How Apple's Mail.app Junk Filter Works
fmorgan writes "O'Reilly has now posted the second part on an article about Mac OS X Mail.app spam filtering with more details on what this technology is (and isn't): 'Many myths have emerged about Mail's junk mail filter. No, it's not an extremely complex set of rules, no it doesn't look for keywords, and no, it doesn't use white magic ... Interestingly enough, the technology that underlies the Junk Mail filter began its life as an information retrieval system.'"
Microsoft can learn a lesson here? Especially in the light of this hole, from which a spammer can clearly see that you have opened their messages and validate your address...
bash: rtfm: command not found
it's simple. it uses it's extremely uninsipired app name to scare away spam.
The "Insert Quote Here" line is almost as predictable as inserting an actual quote.
The article mentions...
"In mathematical terms, we would say that every document is a vector of n numbers or a point in a space with n dimensions."
Funny. When I took linear algebra I was wondering if there was a practical approach to this, and I guess there is... to elliminate penis enlargement advertisments.
Yes! I listen to NYC Speedcore and do math at 3AM. I suggest you try it too.
Why wouldn't a similar algorithm work to provide automated moderation? It seems to me that you could certainly identify clusters of words that indicate low-value posts?
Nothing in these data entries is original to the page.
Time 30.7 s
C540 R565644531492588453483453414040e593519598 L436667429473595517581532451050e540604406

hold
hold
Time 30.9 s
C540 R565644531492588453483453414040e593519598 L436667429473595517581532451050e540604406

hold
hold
Each document is in turn represented by a long string of numbers, one for each word in the corpus. In mathematical terms, we would say that every document is a vector of n numbers or a point in a space with n dimensions. This coordinate is then mapped onto a unique position in the goatse.cx photograph. If it lands in an objectionable region, the message is discarded as spam.
It's an interesting method, but not having Mail.app myself, what I'm wondering is how well it works on the border regions; that is, when it is just barely objectionable. Say, on his leg.
Infact I'd be willing to bet that its just another bayesian e-mail filter with maybe a few extra bells and whistles.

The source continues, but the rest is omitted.